PT: Utah has been at the center of recent discussions regarding the state's role within the framework of free trade policy. With trade agreements threatening to conflict with state regulations, how do you maintain the ability to legislate locally?

Allen: That's a concern shared by many states, and we recognize the economic value provided by trade, but we'd like to have more input with our USTR prior to trade agreements so that our state authority is protected. I know California has had some concerns due to lawsuits, and they have had to spend a lot of time and resources doing research and defending their regulations.

Just last Friday, the WTO compliance panel ruled that the United States was not in compliance in the case brought by Antigua due to Utah's "zero quota" policies on gambling. We want to maintain those policies, and are very unsure about this ruling and what the consequences will be.

PT: Better input with the USTR would undoubtedly be beneficial to the states, but how could that happen logistically?

Allen: Well, they can do it by any one of several ways. Those of us in the United States who watch this issue look to Canada with envy, because they have a more structured procedure where they involve, inform and listen to their provincial representatives much more so than in the United States. Here we have IGPAC, but we are thrown into IGPAC with no training and we have to seek that elsewhere, through organizations such as the National Conference of State Legislators. As a state legislator, I have to commend the NCSL for everything they do in this area. If they hadn't taken leadership, we'd be in the dark.

The U.S. Trade Office is always courteous of us, but this is a detailed, complex issue. We could do a better job if the USTR got involved in our training, and if they did so, they might even be more attentive.

PT: What would happen if—as in the case with Utah—the federal government withheld federal funds on account of non-compliance with a trade agreement the country had entered into?

Allen: We've talked a lot about infringements on our ability to regulate, but there haven't been a lot of discussions on the federal money that may be tied to that. That idea makes it triply worrisome. I haven't seen any indication of that on the horizon, but it really raises the stakes.

PT: With the stakes potentially higher than they already are, what can the states do to pull back some of the political authority that they have ceded to the federal government?

Allen: We're not going to be effective unless there's a group of us that does something similar. Maryland probably leads that charge, having passed legislation prohibiting the governor from signing trade agreements without conferring with the legislature.
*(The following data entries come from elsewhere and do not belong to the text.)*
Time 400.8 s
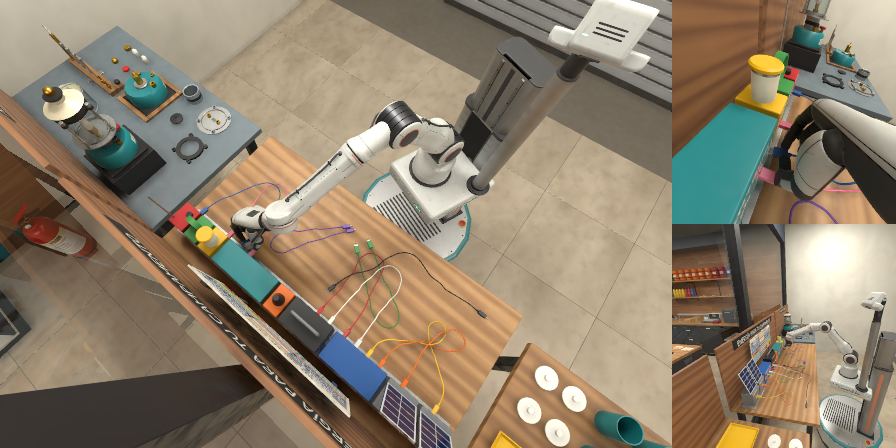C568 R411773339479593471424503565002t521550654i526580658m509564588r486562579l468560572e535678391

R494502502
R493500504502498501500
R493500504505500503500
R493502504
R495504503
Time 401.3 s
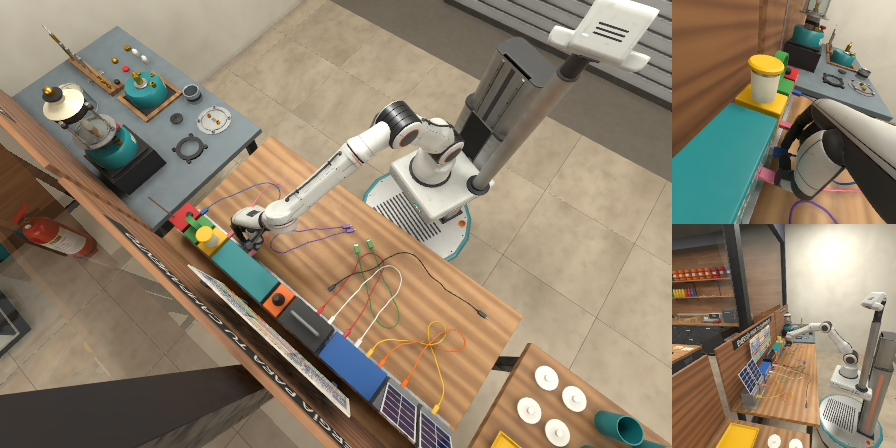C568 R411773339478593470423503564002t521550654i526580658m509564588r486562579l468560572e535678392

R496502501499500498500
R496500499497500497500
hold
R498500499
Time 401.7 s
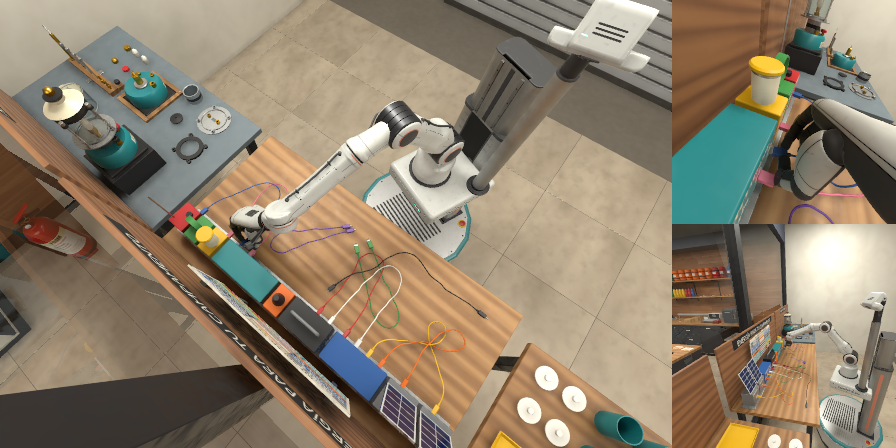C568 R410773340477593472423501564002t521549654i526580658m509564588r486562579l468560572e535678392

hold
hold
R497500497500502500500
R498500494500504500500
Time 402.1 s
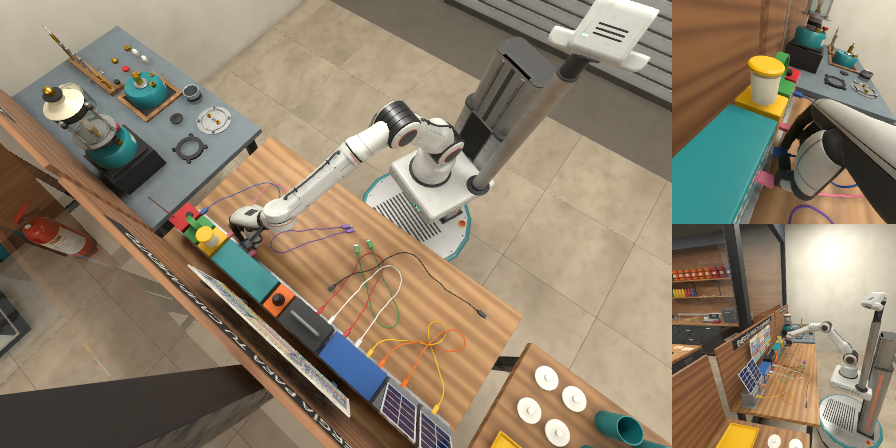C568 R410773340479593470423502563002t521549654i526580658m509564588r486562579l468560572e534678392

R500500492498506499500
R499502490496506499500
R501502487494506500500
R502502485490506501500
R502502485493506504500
In Utah, we've established an international trade commission, and that was recently renewed for an additional 11 years. We need knowledgeable, committed legislators on there, and we need to work more closely with our congressional delegation as well.

PT: Do you see the gambling case with Antigua pressing Utah into a leadership role on this issue?

Allen: Yes. We had better take a leadership role; we have to.


Sheryl L. Allen represents Utah's 19th House District. She served from 2004-2006 as chair of the NCSL's Economic Development Committee, and now as  vice-chair of the NCSL Standing Committee. She also sits on the George Washington University Elliott School of International Business trade advisory committee and serves as a board member for the Forum on Democracy and Trade.